Residual CNN + Bi-LSTM model to analyze GPR B scan images


Özkaya U., ÖZTÜRK Ş., Melgani F., Seyfi L.

Automation in Construction, vol.123, 2021 (SCI-Expanded) identifier

  • Publication Type: Article / Article
  • Volume: 123
  • Publication Date: 2021
  • Doi Number: 10.1016/j.autcon.2020.103525
  • Journal Name: Automation in Construction
  • Journal Indexes: Science Citation Index Expanded (SCI-EXPANDED), Scopus, Academic Search Premier, PASCAL, Aerospace Database, Communication Abstracts, ICONDA Bibliographic, INSPEC, Metadex, Civil Engineering Abstracts
  • Keywords: Bi-LSTM, CNN, GPR, Residual connections
  • Ankara Haci Bayram Veli University Affiliated: Yes

Abstract

In this study, the residual Convolutional Neural Network (CNN) with the Bidirectional Long Short Time Memory (Bi-LSTM) model has proposed for the analysis of Ground Penetrating Radar B scan (GPR B Scan) images. GPR characteristics, scanning frequency, and soil type make it very difficult to analyze GPR B Scan images. Also, noise and clutter in the image make this problem more challenging.

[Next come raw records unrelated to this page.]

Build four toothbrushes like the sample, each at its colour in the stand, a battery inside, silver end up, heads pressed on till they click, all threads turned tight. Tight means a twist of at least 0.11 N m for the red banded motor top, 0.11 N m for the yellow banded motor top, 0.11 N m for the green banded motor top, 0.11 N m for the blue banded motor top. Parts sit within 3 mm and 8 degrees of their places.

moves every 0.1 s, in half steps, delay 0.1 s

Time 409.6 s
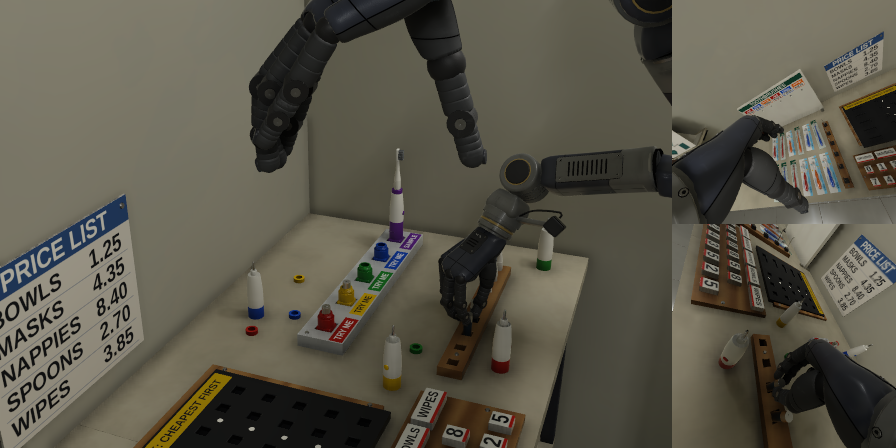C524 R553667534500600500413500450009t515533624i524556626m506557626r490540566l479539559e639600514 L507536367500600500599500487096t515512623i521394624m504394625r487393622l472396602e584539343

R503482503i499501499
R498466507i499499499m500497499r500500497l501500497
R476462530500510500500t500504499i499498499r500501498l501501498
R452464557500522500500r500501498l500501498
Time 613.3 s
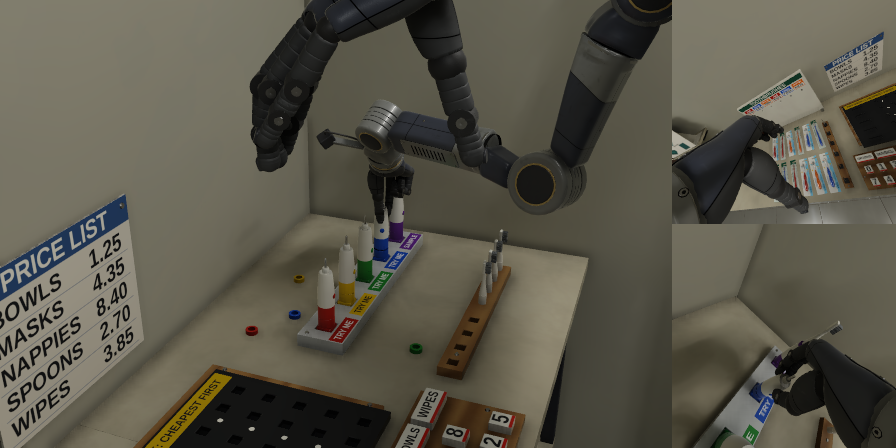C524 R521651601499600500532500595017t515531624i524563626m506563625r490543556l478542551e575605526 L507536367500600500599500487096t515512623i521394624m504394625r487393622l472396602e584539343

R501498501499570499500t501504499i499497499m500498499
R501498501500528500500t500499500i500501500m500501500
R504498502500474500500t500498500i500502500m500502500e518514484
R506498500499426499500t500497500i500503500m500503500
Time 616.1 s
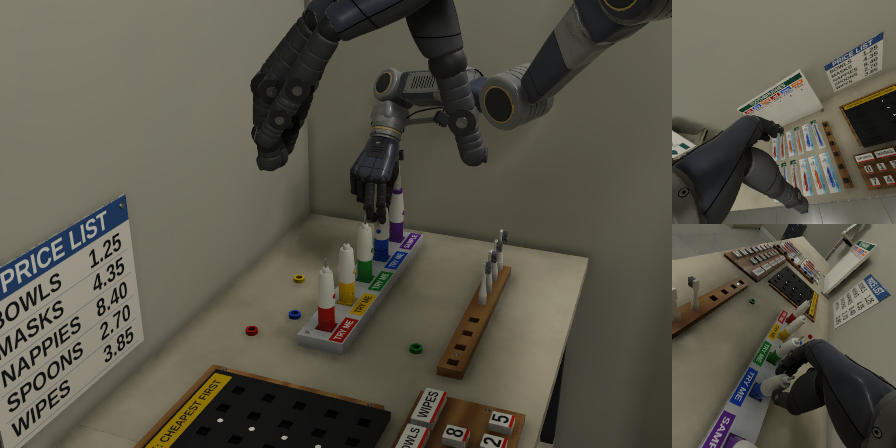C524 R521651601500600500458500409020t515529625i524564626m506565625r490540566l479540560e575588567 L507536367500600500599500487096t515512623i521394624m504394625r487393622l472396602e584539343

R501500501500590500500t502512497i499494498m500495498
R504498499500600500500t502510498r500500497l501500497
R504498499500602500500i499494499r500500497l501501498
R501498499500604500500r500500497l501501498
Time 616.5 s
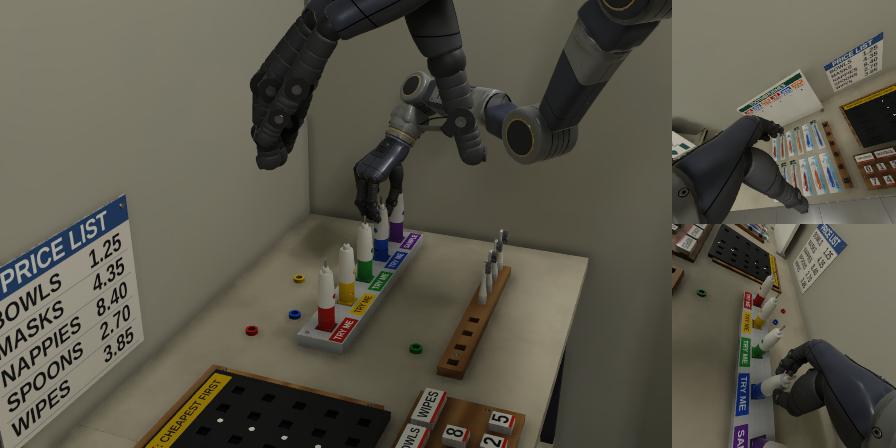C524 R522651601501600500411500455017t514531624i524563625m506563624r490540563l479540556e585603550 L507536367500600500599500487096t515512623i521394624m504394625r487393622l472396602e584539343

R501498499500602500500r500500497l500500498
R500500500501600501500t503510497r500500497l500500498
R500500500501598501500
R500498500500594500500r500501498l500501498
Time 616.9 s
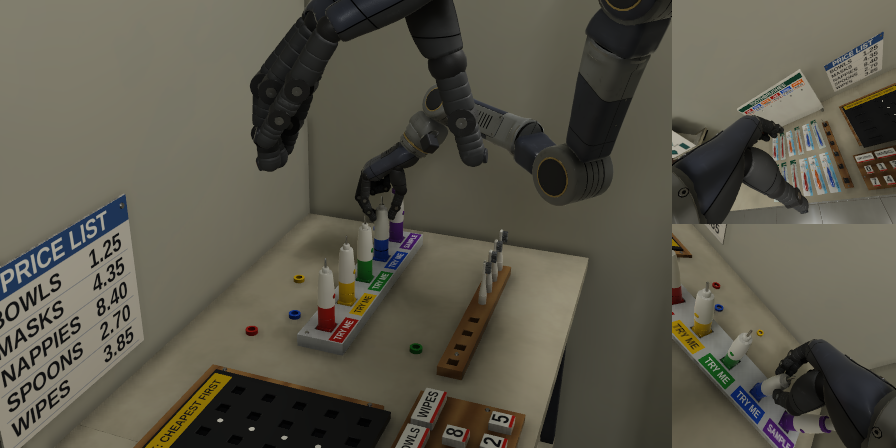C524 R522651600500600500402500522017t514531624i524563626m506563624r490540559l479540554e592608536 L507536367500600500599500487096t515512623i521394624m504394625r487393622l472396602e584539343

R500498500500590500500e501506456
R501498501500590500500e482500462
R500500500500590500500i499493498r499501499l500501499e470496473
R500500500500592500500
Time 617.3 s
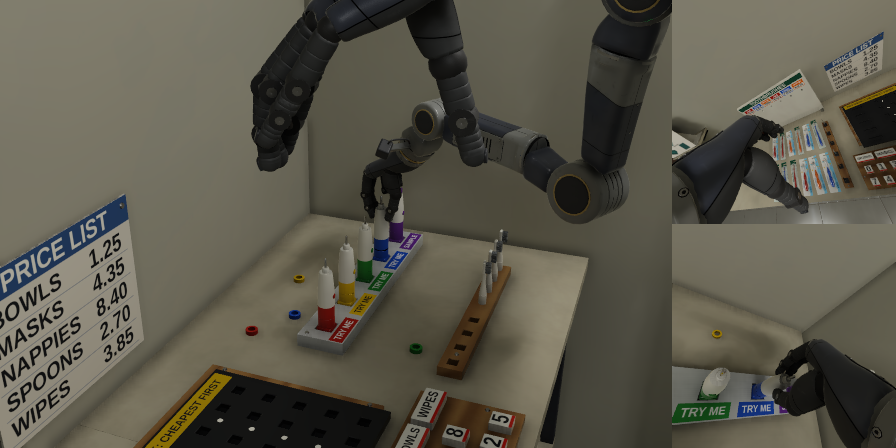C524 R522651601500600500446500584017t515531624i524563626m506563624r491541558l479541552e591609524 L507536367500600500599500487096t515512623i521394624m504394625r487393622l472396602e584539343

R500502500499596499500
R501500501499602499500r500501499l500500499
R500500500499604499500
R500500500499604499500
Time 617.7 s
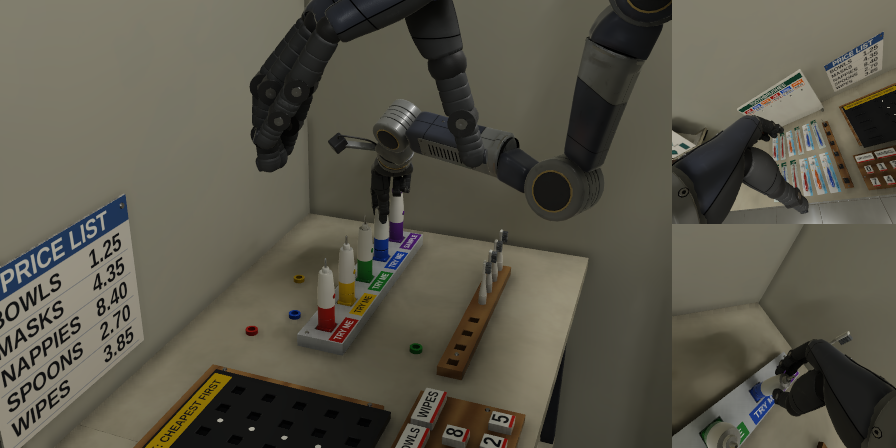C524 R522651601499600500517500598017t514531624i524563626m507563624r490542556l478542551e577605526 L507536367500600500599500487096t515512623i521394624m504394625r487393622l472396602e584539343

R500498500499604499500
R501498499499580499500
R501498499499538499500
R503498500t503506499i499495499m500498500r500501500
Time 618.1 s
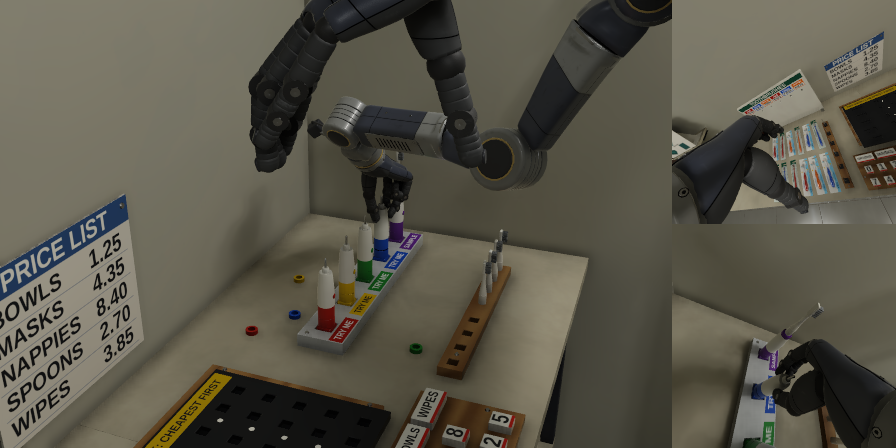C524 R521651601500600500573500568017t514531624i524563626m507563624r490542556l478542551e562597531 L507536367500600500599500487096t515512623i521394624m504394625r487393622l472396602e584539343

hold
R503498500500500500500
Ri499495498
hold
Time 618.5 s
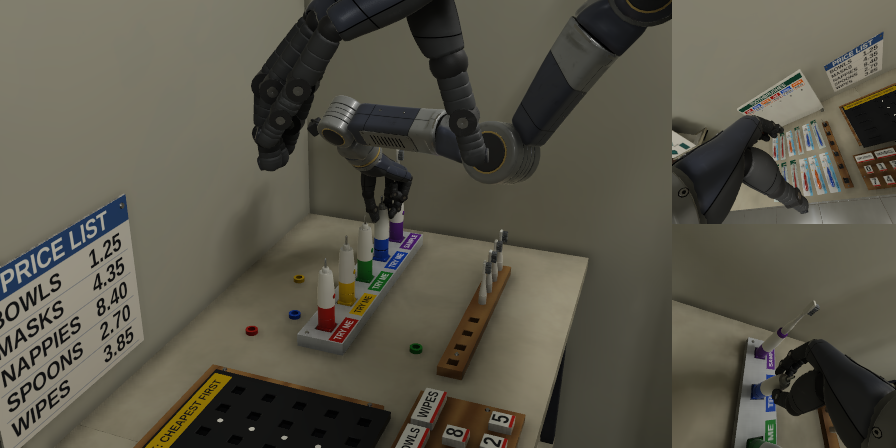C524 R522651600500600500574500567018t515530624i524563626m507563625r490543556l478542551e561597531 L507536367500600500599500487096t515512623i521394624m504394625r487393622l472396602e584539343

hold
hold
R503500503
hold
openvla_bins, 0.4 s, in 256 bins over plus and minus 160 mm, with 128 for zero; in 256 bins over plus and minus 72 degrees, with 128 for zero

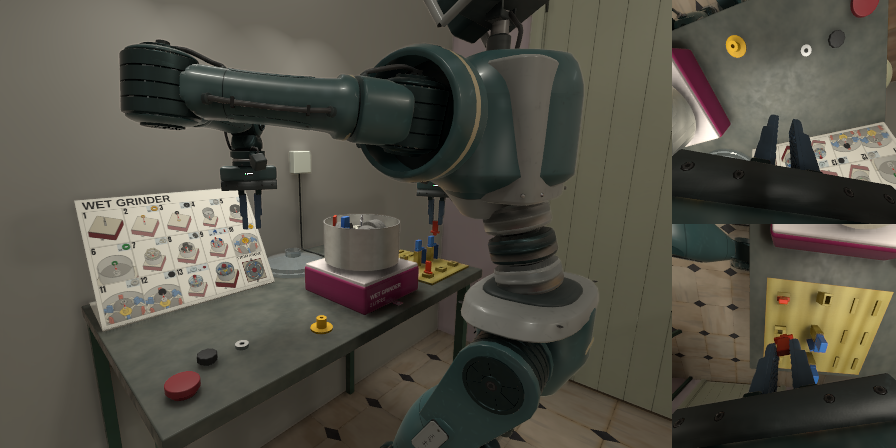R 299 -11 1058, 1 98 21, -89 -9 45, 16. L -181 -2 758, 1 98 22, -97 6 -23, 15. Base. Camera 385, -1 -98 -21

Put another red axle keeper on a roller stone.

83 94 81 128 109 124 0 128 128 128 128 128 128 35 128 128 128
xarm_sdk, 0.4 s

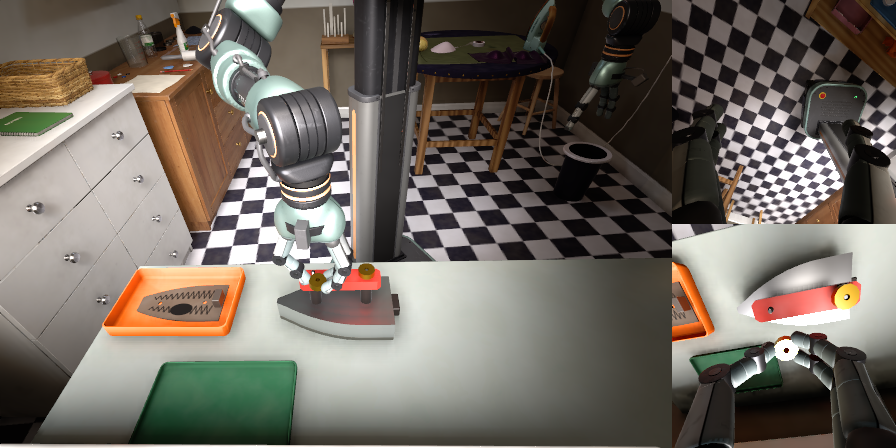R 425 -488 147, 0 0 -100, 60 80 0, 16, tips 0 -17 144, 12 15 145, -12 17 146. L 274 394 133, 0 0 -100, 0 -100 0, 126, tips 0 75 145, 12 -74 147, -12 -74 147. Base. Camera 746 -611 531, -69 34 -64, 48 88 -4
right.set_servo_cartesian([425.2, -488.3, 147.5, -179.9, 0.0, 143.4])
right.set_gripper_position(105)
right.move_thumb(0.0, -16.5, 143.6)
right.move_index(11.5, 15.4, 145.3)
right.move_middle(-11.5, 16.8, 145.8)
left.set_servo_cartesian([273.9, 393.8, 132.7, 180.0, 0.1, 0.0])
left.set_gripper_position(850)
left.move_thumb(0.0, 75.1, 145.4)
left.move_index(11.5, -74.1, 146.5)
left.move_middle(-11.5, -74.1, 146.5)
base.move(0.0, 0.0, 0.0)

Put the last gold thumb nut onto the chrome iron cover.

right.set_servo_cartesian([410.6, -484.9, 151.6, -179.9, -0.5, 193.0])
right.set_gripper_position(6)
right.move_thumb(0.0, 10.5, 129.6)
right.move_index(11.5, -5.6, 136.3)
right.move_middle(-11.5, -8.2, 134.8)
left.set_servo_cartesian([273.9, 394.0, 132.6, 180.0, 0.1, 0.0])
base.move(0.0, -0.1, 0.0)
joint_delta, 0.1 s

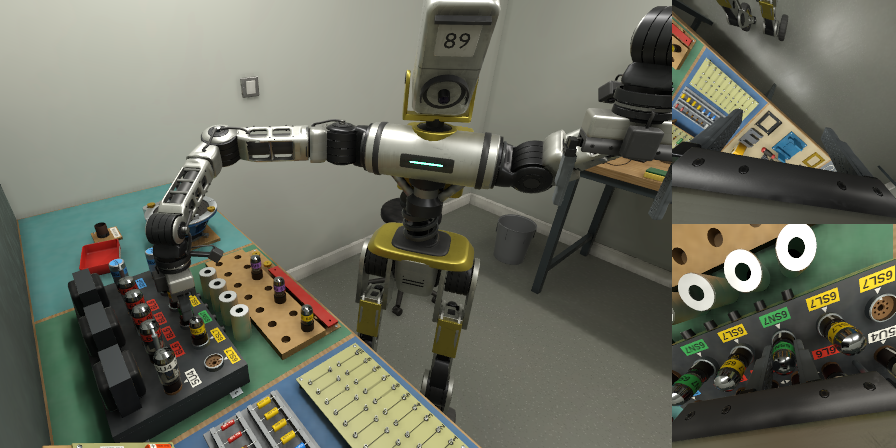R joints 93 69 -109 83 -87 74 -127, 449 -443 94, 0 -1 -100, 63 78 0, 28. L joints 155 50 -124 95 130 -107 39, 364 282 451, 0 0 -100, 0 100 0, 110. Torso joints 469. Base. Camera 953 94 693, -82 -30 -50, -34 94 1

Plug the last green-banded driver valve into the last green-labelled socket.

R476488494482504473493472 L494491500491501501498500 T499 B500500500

The proposed method shows high performance in determining the scanning frequency of GPR B Scan images, type of GPR device, and the type of soil. In particular, residual structures and types of Bi-LSTMs connection within the proposed method led to increasing the performance. The metric performance of the proposed method is higher compared to other transfer learning based CNN structures.